O dia do falecimento de alguém que amamos é, com certeza, um dia em que tudo parece ser parte de um filme do qual você nunca mais esquecerá. Uma sensaçãode que o chão se abriu e de que você tem de ser “forte” para não cair, mas suas pernas e seu corpo não controlam tantas emoções e tanta dor.
Os encaminhamentos práticos – velório, sepultamento, avisar parentes e amigos – talvez o distancie um pouco das emoções, mas em algum momento você vai ter de lidar com elas. O estado de confusão é muito comum nestes primeiros dias.
Crises de choro, depressões, alterações de sono, de apetite e de humor são reações esperadas. Nesse momento, muitas coisas perderão o sentido para quem vive o luto. Até as tarefas mais simples do dia-a-dia poderão ser difíceis demais de serem realizadas.
Quem quiser prestar um apoio, a alguém que vive o luto, poderá realizar essas tarefas cotidianas para permitir que o enlutado se restabeleça e, aos poucos, volte à sua rotina. Voltar para casa sempre é difícil, pois representa voltar para a vida sem a pessoa que perdemos. Esta volta pode ser adiada por alguns dias, mas em algum momento terá de acontecer e será acompanhada de sofrimento.
A rotina diária vai contando o que aconteceu e, por isso, os primeiros dias são tão doloridos e difíceis.
Todo apoio é bem-vindo nesse momento, mas é preciso que a pessoa quedeseja ajudar também esteja pronta para ouvir e enxugar as lágrimas que vão rolar.
Não tente impedir o enlutado de sofrer a sua dor, de sentir saudade... ele precisa “dar palavras a sua tristeza porque o pesar que não fala endurece o coração já sofrido”
(Shakespeare).
OS ANIVERSÁRIOS E AS DATAS COMEMORATIVAS...
As datas de aniversário de nascimento e morte, assim como outras datas comemorativas, são ocasiões de muito impacto e recordações. Portanto, alterações emocionais são esperadas nestas circunstâncias. Mas, essas datas não podem ser apagadas do calendário, por mais sofrimento que tragam. É preciso, ao contrário, reaprender a conviver com esses dias e a comemorá-los de um jeito diferente.

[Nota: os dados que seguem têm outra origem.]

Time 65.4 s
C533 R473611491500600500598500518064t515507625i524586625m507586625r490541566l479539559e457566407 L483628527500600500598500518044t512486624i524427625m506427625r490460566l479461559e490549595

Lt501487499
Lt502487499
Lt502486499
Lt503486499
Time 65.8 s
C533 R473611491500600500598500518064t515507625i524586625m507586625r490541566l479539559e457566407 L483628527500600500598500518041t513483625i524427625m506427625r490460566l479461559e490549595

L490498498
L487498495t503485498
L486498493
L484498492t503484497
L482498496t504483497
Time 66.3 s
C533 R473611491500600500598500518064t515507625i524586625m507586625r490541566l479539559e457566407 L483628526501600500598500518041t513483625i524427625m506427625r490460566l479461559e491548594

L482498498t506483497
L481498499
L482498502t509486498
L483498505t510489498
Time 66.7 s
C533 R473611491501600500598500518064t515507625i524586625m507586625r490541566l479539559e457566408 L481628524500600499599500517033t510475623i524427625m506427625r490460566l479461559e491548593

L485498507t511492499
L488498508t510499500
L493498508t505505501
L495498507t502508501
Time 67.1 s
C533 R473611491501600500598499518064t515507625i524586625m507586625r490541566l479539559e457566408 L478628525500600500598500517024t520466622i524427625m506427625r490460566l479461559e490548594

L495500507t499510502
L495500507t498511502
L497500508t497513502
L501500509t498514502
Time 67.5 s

O Dia de Finados, em especial, além de homenagear os entes queridos, levanos a pensar no enigma da morte, em nossos limites e fraquezas, confrontando-nos com o fato de que somos mortais e fazendo-nos repensar a forma como estamos lidando com a vida.

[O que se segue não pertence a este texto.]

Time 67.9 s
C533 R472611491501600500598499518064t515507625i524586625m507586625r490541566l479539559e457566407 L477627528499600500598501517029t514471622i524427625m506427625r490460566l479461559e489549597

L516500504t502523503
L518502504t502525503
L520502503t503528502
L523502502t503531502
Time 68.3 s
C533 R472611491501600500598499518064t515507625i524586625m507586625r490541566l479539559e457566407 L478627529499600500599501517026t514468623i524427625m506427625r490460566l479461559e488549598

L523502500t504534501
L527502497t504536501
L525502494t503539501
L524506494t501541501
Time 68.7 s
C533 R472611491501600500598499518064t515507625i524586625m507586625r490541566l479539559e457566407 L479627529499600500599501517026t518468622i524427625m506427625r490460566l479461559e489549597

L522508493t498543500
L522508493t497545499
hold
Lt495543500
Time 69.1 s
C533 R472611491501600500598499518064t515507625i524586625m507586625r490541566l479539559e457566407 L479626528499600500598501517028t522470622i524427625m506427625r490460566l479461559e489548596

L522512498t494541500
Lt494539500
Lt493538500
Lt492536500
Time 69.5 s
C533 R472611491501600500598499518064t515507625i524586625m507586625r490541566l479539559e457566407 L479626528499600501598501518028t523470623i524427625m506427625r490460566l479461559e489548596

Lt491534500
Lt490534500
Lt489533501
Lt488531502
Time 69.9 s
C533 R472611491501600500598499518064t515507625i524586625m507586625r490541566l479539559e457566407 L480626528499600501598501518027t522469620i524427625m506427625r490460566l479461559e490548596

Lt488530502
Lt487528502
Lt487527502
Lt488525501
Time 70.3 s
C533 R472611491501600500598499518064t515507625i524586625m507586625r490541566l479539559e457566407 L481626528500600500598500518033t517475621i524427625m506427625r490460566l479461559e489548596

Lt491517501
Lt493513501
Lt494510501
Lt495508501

COMO POSSO AJUDAR UMA PESSOA ENLUTADA?
Todo apoio e cuidado dos familiares e amigos é bem-vindo, já que a sensaçãode perda gera instabilidade, desamparo e confusão. Se você quer ajudar um enlutado, atente para algumas orientações:
* É necessário, em primeiro lugar, que você o deixe expressar sua dor, permitindo que ele demonstre a saudade da forma que puder;
* Não o impeça de chorar e não lhe exija ser mais forte;
* Seja paciente com as reações diferentes e inesperadas do enlutado;
* Esteja por perto e coloque-se à disposição para ajudá-lo naquilo que for preciso. Nesse momento, tarefas simples do dia-a-dia podem parecer difíceis de serem realizadas sem auxilio;
* Nunca diga: “foi melhor assim”; pois nem sempre o será para a pessoa que ficou;
* Não finja que nada aconteceu nem fique tentando distrair a pessoa;
* Deixe-a expressar-se por meio de sua espiritualidade e de suas crenças,
mesmo que você não partilhe delas.
Enfim, se você quer realmente ajudar, escute o enlutado sem interferir em seus sentimentos. Às vezes, um abraço e o silêncio são mais eficazes do que um milhão de
palavras.
Lembre-se de que a morte, embora seja um processo natural da vida, é um grande enigma para o homem, e a dor da perda sempre será o seu maior sofrimento.
Ana Lúcia Naletto e Lélia de Cássia Faleiros Oliveira são psicólogas clínicas do centro de Psicologia Maiêutica, especializadas no trabalho com enlutados, e desenvolvem projetos de apoio à família no Cemitério Primaveras, por meio de palestras e grupos.